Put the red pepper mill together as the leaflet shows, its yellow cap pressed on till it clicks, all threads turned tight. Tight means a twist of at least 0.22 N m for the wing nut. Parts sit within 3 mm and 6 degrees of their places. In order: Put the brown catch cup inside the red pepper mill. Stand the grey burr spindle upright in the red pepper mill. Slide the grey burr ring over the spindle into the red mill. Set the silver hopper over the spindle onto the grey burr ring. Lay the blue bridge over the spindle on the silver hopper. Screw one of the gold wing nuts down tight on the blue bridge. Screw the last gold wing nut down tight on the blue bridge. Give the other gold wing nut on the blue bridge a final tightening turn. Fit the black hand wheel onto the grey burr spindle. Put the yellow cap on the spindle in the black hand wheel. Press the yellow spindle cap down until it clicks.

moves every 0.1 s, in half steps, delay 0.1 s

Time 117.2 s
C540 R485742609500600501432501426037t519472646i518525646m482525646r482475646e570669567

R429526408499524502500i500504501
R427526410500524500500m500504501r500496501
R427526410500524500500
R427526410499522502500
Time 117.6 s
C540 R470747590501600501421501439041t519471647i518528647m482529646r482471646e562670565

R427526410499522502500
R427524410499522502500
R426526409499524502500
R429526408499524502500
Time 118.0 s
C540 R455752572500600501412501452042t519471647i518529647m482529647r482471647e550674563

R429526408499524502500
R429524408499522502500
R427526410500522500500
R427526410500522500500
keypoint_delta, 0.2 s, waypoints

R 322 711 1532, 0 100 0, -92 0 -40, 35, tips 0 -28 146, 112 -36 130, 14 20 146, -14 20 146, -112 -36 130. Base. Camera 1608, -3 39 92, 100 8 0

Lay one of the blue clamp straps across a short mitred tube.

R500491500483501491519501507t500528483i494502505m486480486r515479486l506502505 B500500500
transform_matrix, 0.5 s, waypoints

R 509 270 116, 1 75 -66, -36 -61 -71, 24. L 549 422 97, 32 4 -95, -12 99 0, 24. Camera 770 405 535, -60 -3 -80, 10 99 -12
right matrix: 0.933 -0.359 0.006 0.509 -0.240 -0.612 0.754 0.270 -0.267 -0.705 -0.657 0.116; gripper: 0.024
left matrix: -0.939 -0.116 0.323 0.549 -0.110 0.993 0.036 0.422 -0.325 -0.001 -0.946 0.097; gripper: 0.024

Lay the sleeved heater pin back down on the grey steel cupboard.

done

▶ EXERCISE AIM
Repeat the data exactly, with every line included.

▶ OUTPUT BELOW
Put the red pepper mill together as the leaflet shows, its yellow cap pressed on till it clicks, all threads turned tight. Tight means a twist of at least 0.22 N m for the wing nut. Parts sit within 3 mm and 6 degrees of their places. In order: Put the brown catch cup inside the red pepper mill. Stand the grey burr spindle upright in the red pepper mill. Slide the grey burr ring over the spindle into the red mill. Set the silver hopper over the spindle onto the grey burr ring. Lay the blue bridge over the spindle on the silver hopper. Screw one of the gold wing nuts down tight on the blue bridge. Screw the last gold wing nut down tight on the blue bridge. Give the other gold wing nut on the blue bridge a final tightening turn. Fit the black hand wheel onto the grey burr spindle. Put the yellow cap on the spindle in the black hand wheel. Press the yellow spindle cap down until it clicks.

moves every 0.1 s, in half steps, delay 0.1 s

Time 117.2 s
C540 R485742609500600501432501426037t519472646i518525646m482525646r482475646e570669567

R429526408499524502500i500504501
R427526410500524500500m500504501r500496501
R427526410500524500500
R427526410499522502500
Time 117.6 s
C540 R470747590501600501421501439041t519471647i518528647m482529646r482471646e562670565

R427526410499522502500
R427524410499522502500
R426526409499524502500
R429526408499524502500
Time 118.0 s
C540 R455752572500600501412501452042t519471647i518529647m482529647r482471647e550674563

R429526408499524502500
R429524408499522502500
R427526410500522500500
R427526410500522500500
keypoint_delta, 0.2 s, waypoints

R 322 711 1532, 0 100 0, -92 0 -40, 35, tips 0 -28 146, 112 -36 130, 14 20 146, -14 20 146, -112 -36 130. Base. Camera 1608, -3 39 92, 100 8 0

Lay one of the blue clamp straps across a short mitred tube.

R500491500483501491519501507t500528483i494502505m486480486r515479486l506502505 B500500500
transform_matrix, 0.5 s, waypoints

R 509 270 116, 1 75 -66, -36 -61 -71, 24. L 549 422 97, 32 4 -95, -12 99 0, 24. Camera 770 405 535, -60 -3 -80, 10 99 -12
right matrix: 0.933 -0.359 0.006 0.509 -0.240 -0.612 0.754 0.270 -0.267 -0.705 -0.657 0.116; gripper: 0.024
left matrix: -0.939 -0.116 0.323 0.549 -0.110 0.993 0.036 0.422 -0.325 -0.001 -0.946 0.097; gripper: 0.024

Lay the sleeved heater pin back down on the grey steel cupboard.

done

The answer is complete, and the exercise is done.